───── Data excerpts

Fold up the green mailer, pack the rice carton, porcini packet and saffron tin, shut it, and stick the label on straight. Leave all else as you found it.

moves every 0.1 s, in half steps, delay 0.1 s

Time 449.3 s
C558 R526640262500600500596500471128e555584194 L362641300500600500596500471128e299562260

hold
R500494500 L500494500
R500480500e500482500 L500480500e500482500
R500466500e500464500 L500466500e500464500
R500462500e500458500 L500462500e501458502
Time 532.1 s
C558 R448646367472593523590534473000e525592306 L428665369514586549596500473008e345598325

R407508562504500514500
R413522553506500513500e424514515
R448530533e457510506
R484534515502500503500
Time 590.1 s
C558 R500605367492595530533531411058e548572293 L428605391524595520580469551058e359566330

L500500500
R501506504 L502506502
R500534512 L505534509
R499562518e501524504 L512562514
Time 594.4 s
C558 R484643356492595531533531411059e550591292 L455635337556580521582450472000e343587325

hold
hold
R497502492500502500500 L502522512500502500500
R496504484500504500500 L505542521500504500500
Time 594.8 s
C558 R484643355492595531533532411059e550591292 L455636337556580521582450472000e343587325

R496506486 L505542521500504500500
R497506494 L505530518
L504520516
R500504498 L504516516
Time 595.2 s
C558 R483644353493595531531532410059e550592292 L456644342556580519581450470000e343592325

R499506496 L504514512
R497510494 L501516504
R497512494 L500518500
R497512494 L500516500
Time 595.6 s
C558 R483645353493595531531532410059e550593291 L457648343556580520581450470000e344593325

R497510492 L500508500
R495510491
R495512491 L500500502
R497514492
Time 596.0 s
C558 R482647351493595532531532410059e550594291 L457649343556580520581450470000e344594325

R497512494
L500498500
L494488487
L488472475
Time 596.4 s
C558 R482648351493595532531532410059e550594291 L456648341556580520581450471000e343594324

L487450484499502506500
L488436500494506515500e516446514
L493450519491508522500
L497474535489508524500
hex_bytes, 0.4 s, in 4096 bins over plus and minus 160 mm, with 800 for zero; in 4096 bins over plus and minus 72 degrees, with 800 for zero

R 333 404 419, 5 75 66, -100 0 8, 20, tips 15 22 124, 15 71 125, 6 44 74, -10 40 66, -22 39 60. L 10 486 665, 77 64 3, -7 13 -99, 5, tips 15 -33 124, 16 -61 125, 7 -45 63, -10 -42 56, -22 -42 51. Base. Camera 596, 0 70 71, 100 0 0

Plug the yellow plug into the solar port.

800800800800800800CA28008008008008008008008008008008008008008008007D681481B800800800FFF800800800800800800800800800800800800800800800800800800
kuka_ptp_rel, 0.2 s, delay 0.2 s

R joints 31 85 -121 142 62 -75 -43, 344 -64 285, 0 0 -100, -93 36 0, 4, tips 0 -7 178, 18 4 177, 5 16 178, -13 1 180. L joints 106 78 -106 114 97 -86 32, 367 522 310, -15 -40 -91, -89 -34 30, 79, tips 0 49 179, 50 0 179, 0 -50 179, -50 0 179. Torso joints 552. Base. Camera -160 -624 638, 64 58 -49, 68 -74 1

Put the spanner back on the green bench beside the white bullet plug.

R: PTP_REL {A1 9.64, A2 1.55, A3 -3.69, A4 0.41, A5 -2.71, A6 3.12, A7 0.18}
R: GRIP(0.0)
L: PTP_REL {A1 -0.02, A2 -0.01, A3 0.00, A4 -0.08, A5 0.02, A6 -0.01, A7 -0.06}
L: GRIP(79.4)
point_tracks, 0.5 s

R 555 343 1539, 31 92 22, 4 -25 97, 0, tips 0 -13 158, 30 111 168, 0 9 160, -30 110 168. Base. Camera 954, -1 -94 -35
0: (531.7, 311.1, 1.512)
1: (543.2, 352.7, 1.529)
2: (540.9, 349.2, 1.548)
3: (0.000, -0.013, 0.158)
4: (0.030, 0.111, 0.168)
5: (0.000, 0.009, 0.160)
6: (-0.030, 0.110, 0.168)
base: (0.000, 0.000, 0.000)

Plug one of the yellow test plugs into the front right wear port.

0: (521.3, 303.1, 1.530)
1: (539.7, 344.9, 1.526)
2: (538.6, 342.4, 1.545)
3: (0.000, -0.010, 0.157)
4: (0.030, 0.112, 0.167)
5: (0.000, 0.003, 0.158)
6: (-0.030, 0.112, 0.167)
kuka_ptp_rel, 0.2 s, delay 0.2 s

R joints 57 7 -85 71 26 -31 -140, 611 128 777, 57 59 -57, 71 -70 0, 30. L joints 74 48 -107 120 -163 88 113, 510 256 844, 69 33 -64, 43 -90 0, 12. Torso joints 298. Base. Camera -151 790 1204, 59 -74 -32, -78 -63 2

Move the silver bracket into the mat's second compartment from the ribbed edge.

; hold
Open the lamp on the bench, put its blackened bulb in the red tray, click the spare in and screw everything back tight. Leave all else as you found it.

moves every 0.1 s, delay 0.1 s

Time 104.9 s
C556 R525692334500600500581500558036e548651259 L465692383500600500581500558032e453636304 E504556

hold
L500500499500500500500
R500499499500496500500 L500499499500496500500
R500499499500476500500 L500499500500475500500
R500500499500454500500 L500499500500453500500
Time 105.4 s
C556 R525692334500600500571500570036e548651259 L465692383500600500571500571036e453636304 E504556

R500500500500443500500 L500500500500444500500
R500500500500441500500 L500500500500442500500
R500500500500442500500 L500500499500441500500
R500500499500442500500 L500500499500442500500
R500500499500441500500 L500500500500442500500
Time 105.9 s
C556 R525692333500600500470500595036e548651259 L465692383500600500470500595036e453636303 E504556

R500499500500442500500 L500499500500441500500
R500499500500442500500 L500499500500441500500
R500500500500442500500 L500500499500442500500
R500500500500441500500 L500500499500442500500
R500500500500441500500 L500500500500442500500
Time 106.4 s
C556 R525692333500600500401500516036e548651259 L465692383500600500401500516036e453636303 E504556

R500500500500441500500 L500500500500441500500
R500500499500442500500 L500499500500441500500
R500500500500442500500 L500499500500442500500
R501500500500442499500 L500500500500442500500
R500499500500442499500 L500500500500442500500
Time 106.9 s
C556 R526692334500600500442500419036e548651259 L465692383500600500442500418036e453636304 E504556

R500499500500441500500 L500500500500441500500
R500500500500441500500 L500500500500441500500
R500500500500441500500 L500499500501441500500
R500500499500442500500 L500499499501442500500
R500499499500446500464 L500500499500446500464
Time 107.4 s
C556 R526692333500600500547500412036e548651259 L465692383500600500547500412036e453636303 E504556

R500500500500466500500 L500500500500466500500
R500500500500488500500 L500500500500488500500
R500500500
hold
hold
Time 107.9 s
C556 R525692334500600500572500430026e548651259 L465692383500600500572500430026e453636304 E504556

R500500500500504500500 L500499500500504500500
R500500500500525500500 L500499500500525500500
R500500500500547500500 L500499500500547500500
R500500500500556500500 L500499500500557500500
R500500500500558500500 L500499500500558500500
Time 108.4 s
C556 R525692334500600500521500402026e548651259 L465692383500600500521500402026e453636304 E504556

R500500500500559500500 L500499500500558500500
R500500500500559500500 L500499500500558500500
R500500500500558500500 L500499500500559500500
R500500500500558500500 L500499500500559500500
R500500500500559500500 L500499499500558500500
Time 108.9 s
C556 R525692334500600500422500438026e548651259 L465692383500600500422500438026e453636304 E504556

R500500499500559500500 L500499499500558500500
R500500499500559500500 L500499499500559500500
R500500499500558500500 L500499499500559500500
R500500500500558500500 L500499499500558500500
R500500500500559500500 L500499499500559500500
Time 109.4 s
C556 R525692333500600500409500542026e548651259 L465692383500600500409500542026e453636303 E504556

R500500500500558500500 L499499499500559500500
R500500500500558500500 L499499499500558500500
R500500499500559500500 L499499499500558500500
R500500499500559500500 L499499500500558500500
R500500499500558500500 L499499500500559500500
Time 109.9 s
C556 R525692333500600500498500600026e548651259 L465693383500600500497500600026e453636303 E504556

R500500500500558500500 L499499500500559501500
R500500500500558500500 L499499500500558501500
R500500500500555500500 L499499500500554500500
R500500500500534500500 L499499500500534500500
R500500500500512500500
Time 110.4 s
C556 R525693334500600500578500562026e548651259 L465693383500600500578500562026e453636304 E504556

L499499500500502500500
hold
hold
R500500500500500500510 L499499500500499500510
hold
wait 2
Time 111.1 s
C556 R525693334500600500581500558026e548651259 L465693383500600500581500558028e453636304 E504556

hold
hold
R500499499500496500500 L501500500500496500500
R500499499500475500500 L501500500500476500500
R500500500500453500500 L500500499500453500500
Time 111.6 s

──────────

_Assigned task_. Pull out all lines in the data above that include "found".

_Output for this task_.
Fold up the green mailer, pack the rice carton, porcini packet and saffron tin, shut it, and stick the label on straight. Leave all else as you found it.
Open the lamp on the bench, put its blackened bulb in the red tray, click the spare in and screw everything back tight. Leave all else as you found it.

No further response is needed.